The runtime isn't a penalty if it will already be in memory. For example, bash is almost always already in memory, but sed is almost always not. But sed is so tiny we don't care. Python however is rather large. The cost of a program in the cloud is, at a minimum, anonymous_memory_footprint*execution_duration. So if Python uses 17x as much memory and runs 17x faster, it's a wash. If however there's a 100MB anonymous memory task waiting on it (ie a heavy admin script for CPanel), then it's no longer a wash because the 17x faster results will free up that 100MB of memory sooner. So it depends on your workload, a lot.

**linuxgeex** · 20 October 2019, 03:04 AM

Originally posted by vladpetric View Post

But there is no need for a prefetch if key and value fit within a cache line (typically 64 bytes or larger). You just access your bucket, and everything's in there.

If you store the data with the key in memory, and if the key needs to be searched, then you just cut the likelihood that the key was in the cache in half. In some cases that may be a good thing, for example if the key is 32 bytes wide (secure hash) then the odds of getting multiple key matches without a cache miss were probably low to begin with. That decision should be up to the compiler, and that decision can be informed with PGO. It doesn't need to be a language-specific construct or a developer decision.
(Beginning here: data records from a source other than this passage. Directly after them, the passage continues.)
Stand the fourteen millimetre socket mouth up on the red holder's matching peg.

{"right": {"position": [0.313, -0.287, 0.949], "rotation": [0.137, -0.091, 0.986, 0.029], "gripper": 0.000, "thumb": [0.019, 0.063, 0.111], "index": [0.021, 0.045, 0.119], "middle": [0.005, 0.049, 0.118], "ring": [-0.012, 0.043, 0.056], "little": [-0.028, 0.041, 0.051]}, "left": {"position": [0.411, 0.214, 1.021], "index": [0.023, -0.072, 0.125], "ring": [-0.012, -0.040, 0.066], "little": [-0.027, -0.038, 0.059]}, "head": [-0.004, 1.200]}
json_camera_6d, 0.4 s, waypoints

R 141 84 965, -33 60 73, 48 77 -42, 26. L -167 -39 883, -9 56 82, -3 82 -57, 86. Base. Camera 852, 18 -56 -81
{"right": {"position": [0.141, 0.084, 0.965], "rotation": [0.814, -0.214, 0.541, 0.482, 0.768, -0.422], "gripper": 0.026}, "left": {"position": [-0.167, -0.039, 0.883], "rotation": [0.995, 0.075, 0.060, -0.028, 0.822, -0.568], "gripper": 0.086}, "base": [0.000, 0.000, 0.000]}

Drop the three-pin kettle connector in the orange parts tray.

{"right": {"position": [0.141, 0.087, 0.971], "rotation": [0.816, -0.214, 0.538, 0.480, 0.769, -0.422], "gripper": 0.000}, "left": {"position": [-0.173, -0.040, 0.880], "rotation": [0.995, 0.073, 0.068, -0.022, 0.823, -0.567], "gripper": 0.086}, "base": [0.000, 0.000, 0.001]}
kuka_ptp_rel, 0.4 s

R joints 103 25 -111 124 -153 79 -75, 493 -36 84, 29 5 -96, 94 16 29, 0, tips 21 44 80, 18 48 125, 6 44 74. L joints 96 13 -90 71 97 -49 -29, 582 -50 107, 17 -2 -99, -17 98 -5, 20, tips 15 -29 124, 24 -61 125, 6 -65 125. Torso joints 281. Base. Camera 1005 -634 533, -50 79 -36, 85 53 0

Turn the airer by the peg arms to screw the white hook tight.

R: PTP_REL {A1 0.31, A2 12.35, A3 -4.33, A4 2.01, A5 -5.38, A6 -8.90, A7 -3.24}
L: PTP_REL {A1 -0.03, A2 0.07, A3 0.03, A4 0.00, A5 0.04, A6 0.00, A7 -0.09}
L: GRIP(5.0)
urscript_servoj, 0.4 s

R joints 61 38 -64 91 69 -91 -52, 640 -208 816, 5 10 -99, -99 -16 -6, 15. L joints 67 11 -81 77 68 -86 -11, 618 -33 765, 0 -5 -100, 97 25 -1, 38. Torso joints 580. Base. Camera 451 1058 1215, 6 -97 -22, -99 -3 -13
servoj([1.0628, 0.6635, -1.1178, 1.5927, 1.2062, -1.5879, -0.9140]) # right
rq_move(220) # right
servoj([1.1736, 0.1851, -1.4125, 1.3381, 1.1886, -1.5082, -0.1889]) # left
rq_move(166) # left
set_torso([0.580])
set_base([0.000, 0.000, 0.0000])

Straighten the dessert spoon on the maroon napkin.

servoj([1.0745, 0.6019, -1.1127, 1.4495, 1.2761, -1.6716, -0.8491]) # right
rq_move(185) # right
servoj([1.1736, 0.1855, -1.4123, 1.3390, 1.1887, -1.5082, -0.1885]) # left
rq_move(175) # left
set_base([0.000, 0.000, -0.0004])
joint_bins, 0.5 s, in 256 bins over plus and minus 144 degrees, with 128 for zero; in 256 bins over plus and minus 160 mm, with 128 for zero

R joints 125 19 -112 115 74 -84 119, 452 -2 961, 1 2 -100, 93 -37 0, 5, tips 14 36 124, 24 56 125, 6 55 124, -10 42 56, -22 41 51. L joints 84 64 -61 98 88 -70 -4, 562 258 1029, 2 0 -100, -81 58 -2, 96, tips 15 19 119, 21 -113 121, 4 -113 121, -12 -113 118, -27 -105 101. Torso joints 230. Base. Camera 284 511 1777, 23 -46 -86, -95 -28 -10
PS I apologise on behalf of Michael that my response to your arch discussion post was "not approved". I'm not sure why the forum software is so prone to blocking technical language responses... but I'm sorry that it is biased in that way, and nobody else is going to apologise to you for the lack of delivery.

**Ardje** · 20 October 2019, 08:38 AM

It misses that the python version probably uses a lot more memory and for small lists is definitely slower.
It should say that using good list/array/table management should speed up any program in any language.
However good scripting languages (Like Lua, Perl or maybe python) can definitely decrease the amount of needed code. And with that, Lua is probably the fastest for the small tables, as it's compiler is fast. Very very fast. Perl scripts that I swapped for Lua scripts usually were finished when perl was just loading it's interpreter/compiler (like python would too).
In the case of python performance, every time I hear about it, smart people say that python is fast, as long as you use <engine ...> and not c-python. All I know is that Lua is running fast on my esp8266.

**vladpetric** · 20 October 2019, 11:54 AM

Originally posted by linuxgeex View Post

I think you misunderstood everything I said. It had nothing to do with IPC and everything to do with hiding memory latency, which you didn't address. 192-entry ROB with 4 retire units can hide 48 clocks of latency. With SMT you can hide 96 clocks of latency by having the 2 threads take turns. Meanwhile other instructions from both threads in the ROB can still be scheduled to execution ports. Scheduler slots count for the execution ports extend this even further, but not much.

19 stage pipeline can hide about 17 cycles of latency if the fetch occurs at decode and the execute happens at the second to last stage. Between pipelining, ROB, execution port scheduler, and SMT, it's possible to hide 110 cycles of latency. That's enough to hide 2 back to back cache misses if the fetches were fired off in the first dozen cycles.

Deeper pipelines don't hurt IPC directly... quite the opposite, they enable ILP which is the first goal of IPC increases. You can get too much of a good thing. Deeper pipelines increase trace length and trace quantity, which increases die capacitance, which increases energy per cycle, which brings the core to its thermal limits sooner, which lowers clock rate. A healthy uarch won't have a pipeline much deeper than triple the number of its execute ports, because the thermal tradeoff would sacrifice too much frequency.

But that won't stop them from increasing the ROB, BP, and SMT to hide more memory latency as a way to push ILP wider and cope with higher clock multipliers in future designs. Knights Landing had SMT4 to help cope with large NUMA latency. Power8/9 have SMT4 to help cope with workloads that create a lot of cache misses (in-memory databases in particular.)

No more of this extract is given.